Not that it’s all that surprising to me, either.  Seriously?  Gaining only 15 pounds with a pregnancy?  That’s cray-cray.  I’d like to say that I’ve been eating really well.  And I can tell you that I had a salad for lunch yesterday.  But then I might conveniently leave out the part where I didn’t finish it (there was too much dressing), and instead went back for a second biscuit.

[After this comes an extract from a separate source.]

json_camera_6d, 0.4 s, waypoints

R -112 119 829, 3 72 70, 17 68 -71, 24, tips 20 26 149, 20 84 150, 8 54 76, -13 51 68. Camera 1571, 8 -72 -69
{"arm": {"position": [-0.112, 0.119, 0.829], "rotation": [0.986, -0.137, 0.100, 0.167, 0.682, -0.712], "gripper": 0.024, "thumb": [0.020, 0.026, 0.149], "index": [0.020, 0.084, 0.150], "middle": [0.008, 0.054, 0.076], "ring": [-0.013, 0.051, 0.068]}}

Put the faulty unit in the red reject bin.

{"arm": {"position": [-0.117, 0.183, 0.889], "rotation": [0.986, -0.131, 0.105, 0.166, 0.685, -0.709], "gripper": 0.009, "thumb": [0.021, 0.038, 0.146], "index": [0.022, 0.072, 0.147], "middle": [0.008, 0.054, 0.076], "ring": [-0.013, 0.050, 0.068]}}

Ahem, a second cheese biscuit.

Oh, and then there were the bananas that I bought to add into protein pancakes or to top English muffins with peanut butter.  Instead, they sat too long, and I HAD to make some banana chocolate chip bread.  And then I HAD to proceed to eat 2 slices per day this week.  Luckily the hubby’s been eating more than that, and it’s finally gone.

I did not expect this to be this hard, folks.  I’m really not sure why, though.  I mean, I have tried my entire life.  ENTIRE LIFE! to lose weight, and now I’m just piling the pounds on like it’s my job.  19 pounds in 22.5 weeks isn’t ALL that terrible, and honestly, I really only look like I’ve gained some weight in the belly (it’s *thank goodness* not distributed itself to my face or upper arms — yet).  But knowing that I still have 17.5 weeks to go, and this kiddo is just going to grow & grow & grow, is terrifying.

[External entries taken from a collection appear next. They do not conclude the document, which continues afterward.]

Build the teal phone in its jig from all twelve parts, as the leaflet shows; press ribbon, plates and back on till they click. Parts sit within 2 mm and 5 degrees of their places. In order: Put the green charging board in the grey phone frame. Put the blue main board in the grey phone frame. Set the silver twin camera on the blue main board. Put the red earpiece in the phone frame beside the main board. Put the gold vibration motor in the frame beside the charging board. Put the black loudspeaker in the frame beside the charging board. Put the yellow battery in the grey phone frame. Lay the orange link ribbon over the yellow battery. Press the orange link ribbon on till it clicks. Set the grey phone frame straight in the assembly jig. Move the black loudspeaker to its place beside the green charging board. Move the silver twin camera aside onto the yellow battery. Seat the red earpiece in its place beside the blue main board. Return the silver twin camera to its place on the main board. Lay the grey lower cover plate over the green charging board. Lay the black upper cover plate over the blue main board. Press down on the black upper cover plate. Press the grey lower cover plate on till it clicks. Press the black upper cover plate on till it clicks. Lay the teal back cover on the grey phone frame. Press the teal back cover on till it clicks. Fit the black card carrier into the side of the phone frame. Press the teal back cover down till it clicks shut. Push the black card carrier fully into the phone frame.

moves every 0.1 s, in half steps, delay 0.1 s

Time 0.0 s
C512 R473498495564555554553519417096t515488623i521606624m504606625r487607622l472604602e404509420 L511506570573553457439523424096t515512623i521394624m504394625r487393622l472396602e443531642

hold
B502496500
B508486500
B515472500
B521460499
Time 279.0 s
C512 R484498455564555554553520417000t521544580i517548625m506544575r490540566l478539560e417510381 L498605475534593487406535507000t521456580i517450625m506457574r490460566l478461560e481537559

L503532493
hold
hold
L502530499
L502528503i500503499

I cried this morning, exclaiming that if I couldn’t control my need for ice cream, how could I possibly be a good mother.  I even said that I wished she was going to be a boy, because then he wouldn’t really worry about his weight like I do.  Friends, I am so scared that I am going to screw this little, innocent, perfect baby up.

Back to basics, my friends.  No, not a diet.  But tracking what I eat.  Doing my cardio.  Making good choices.  Setting myself up for success.